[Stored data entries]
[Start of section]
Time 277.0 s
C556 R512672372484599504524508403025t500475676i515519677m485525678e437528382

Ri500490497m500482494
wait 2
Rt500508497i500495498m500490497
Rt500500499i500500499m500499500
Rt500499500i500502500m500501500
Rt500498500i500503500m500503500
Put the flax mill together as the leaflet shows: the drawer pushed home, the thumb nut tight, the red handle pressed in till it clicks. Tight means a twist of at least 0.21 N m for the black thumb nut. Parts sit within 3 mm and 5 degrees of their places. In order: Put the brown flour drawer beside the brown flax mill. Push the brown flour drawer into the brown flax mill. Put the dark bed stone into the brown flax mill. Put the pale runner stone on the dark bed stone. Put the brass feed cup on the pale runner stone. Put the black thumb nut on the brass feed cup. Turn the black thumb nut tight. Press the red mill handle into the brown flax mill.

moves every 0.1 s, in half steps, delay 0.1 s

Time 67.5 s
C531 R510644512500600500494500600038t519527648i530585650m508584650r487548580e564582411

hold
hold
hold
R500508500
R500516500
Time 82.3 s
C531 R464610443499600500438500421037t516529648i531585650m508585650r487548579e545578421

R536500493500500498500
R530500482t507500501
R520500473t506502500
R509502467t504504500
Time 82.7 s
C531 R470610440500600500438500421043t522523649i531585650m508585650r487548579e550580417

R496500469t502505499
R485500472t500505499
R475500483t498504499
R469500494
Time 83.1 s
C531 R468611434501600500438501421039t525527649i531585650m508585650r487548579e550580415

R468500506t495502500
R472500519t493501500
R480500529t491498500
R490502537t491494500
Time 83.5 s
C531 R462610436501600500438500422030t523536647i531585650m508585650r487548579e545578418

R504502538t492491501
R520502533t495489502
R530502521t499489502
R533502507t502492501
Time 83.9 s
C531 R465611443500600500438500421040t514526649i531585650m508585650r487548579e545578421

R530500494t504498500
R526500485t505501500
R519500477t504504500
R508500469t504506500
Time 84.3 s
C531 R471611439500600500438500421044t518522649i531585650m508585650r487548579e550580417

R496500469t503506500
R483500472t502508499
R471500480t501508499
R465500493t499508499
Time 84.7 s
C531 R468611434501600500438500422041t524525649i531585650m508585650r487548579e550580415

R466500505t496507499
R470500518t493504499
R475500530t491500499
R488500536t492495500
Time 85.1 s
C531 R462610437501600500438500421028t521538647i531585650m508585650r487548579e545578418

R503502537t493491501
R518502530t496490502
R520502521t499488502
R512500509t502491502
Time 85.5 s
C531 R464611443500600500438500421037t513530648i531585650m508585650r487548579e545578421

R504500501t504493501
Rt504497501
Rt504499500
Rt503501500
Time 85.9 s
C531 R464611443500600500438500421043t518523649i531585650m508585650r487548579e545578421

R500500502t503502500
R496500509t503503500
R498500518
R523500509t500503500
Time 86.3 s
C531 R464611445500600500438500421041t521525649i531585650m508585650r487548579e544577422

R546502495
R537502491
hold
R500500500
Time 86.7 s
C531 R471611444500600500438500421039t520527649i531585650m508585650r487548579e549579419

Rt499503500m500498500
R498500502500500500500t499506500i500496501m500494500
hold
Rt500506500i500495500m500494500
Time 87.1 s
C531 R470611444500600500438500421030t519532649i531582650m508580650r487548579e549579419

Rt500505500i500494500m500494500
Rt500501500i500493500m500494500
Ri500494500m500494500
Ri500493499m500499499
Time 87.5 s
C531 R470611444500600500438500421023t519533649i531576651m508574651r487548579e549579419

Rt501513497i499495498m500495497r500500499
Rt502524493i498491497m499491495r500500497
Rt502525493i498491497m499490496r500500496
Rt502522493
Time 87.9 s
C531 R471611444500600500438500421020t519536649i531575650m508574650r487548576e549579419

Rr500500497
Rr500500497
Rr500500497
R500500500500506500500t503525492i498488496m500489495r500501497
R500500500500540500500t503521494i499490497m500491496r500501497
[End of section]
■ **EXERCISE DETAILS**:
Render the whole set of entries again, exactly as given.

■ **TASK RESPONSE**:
Time 277.0 s
C556 R512672372484599504524508403025t500475676i515519677m485525678e437528382

Ri500490497m500482494
wait 2
Rt500508497i500495498m500490497
Rt500500499i500500499m500499500
Rt500499500i500502500m500501500
Rt500498500i500503500m500503500
Put the flax mill together as the leaflet shows: the drawer pushed home, the thumb nut tight, the red handle pressed in till it clicks. Tight means a twist of at least 0.21 N m for the black thumb nut. Parts sit within 3 mm and 5 degrees of their places. In order: Put the brown flour drawer beside the brown flax mill. Push the brown flour drawer into the brown flax mill. Put the dark bed stone into the brown flax mill. Put the pale runner stone on the dark bed stone. Put the brass feed cup on the pale runner stone. Put the black thumb nut on the brass feed cup. Turn the black thumb nut tight. Press the red mill handle into the brown flax mill.

moves every 0.1 s, in half steps, delay 0.1 s

Time 67.5 s
C531 R510644512500600500494500600038t519527648i530585650m508584650r487548580e564582411

hold
hold
hold
R500508500
R500516500
Time 82.3 s
C531 R464610443499600500438500421037t516529648i531585650m508585650r487548579e545578421

R536500493500500498500
R530500482t507500501
R520500473t506502500
R509502467t504504500
Time 82.7 s
C531 R470610440500600500438500421043t522523649i531585650m508585650r487548579e550580417

R496500469t502505499
R485500472t500505499
R475500483t498504499
R469500494
Time 83.1 s
C531 R468611434501600500438501421039t525527649i531585650m508585650r487548579e550580415

R468500506t495502500
R472500519t493501500
R480500529t491498500
R490502537t491494500
Time 83.5 s
C531 R462610436501600500438500422030t523536647i531585650m508585650r487548579e545578418

R504502538t492491501
R520502533t495489502
R530502521t499489502
R533502507t502492501
Time 83.9 s
C531 R465611443500600500438500421040t514526649i531585650m508585650r487548579e545578421

R530500494t504498500
R526500485t505501500
R519500477t504504500
R508500469t504506500
Time 84.3 s
C531 R471611439500600500438500421044t518522649i531585650m508585650r487548579e550580417

R496500469t503506500
R483500472t502508499
R471500480t501508499
R465500493t499508499
Time 84.7 s
C531 R468611434501600500438500422041t524525649i531585650m508585650r487548579e550580415

R466500505t496507499
R470500518t493504499
R475500530t491500499
R488500536t492495500
Time 85.1 s
C531 R462610437501600500438500421028t521538647i531585650m508585650r487548579e545578418

R503502537t493491501
R518502530t496490502
R520502521t499488502
R512500509t502491502
Time 85.5 s
C531 R464611443500600500438500421037t513530648i531585650m508585650r487548579e545578421

R504500501t504493501
Rt504497501
Rt504499500
Rt503501500
Time 85.9 s
C531 R464611443500600500438500421043t518523649i531585650m508585650r487548579e545578421

R500500502t503502500
R496500509t503503500
R498500518
R523500509t500503500
Time 86.3 s
C531 R464611445500600500438500421041t521525649i531585650m508585650r487548579e544577422

R546502495
R537502491
hold
R500500500
Time 86.7 s
C531 R471611444500600500438500421039t520527649i531585650m508585650r487548579e549579419

Rt499503500m500498500
R498500502500500500500t499506500i500496501m500494500
hold
Rt500506500i500495500m500494500
Time 87.1 s
C531 R470611444500600500438500421030t519532649i531582650m508580650r487548579e549579419

Rt500505500i500494500m500494500
Rt500501500i500493500m500494500
Ri500494500m500494500
Ri500493499m500499499
Time 87.5 s
C531 R470611444500600500438500421023t519533649i531576651m508574651r487548579e549579419

Rt501513497i499495498m500495497r500500499
Rt502524493i498491497m499491495r500500497
Rt502525493i498491497m499490496r500500496
Rt502522493
Time 87.9 s
C531 R471611444500600500438500421020t519536649i531575650m508574650r487548576e549579419

Rr500500497
Rr500500497
Rr500500497
R500500500500506500500t503525492i498488496m500489495r500501497
R500500500500540500500t503521494i499490497m500491496r500501497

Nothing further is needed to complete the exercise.